Employers wanting to secure intellectual property rights to their employees' inventions and avoid any disputes down the road will want to have their employees sign a proprietary information and invention assignment agreement. It's often referred to by the initialism PIIAA, or sometimes as a confidentiality information and invention assignment agreement (CIIAA), an employee intellectual property assignment agreement, or a protection of company interests agreement. The name can differ, but the substance, and the protections, are the same.

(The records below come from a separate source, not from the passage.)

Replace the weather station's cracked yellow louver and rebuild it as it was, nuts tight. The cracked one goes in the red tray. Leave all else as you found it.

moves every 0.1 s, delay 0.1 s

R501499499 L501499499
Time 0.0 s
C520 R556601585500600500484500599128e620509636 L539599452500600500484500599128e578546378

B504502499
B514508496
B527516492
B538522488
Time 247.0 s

These agreements provide for two things: (1) the employee acknowledges their obligations to protect proprietary and confidential information as well as trade secrets of the company; and (2) the employee assigns to the company any and all rights to any inventions created by the employee during the course of their employment with the company.

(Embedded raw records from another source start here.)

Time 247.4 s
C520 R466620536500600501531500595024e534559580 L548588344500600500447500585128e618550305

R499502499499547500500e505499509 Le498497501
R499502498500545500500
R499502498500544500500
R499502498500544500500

Proprietary and Confidential Information
The agreement should specify "proprietary and confidential information," as well as trade secrets that are specific to the industry. Do not use generic, boilerplate language. What a software company considers to be proprietary and confidential may differ from what an electrical engineering firm would consider proprietary and confidential. The provisions of this section should require employees to hold such information in the strictest of confidence and prohibit any disclosure.
Assignment of Inventions
For companies to secure intellectual property rights for all inventions, the agreement must include an assignment from the employee to the company of any right, title or interest in any invention made (or conceived) by the employee, alone or with others, while employed by the company. According to Cooley, one key phrase that must be included in this agreement is "in the future." Because these agreements are typically executed when the employee is hired, the employee has not begun working and has not yet had the opportunity to invent anything while employed. The agreement must include language for present assignment of future inventions whereby the employee agrees to assign and and does hereby assign for any future inventions made while employed with the company, thus protecting the company from any future inventions during the course of employment.
Many agreements contain carve-outs, which exclude the employee's prior inventions, which are listed out in the agreement. These need to be carefully drafted to be fair to the employee, with respect to overreaching, and fair to the company for protection, or else certain prior inventions may become subject to the assignment of inventions.
Certain state laws have specific requirements for these agreements. For example, California state law provides that inventions that are made on an employee's own time — with their own supplies, facilities and equipment, without using any of their employer's trade secrets — are owned by the employee, unless the invention somehow relates to the employer's business. Illinois and Washington have similar rules. Thus, special attention needs to be paid to the drafting of these agreements for any exceptions.
So, Should You Have Your Employees Sign a PIIAA?
For certain businesses, in creative fields (such as design and engineering) and medical fields (such as device and pharmaceutical), for example, it would be prudent to have employees sign both agreements. These are fields where proprietary and confidential information and trade secrets would need to be highly protected and the likelihood of invention among employees is high.
If your business is in a field where invention is not probable, a confidentiality agreement would still be highly recommended, as long as such an agreement is tailored specifically to the business. Gathering executed documents upon an employee's hire and protecting the company's interests can proactively help eliminate headaches and potential liability down the road.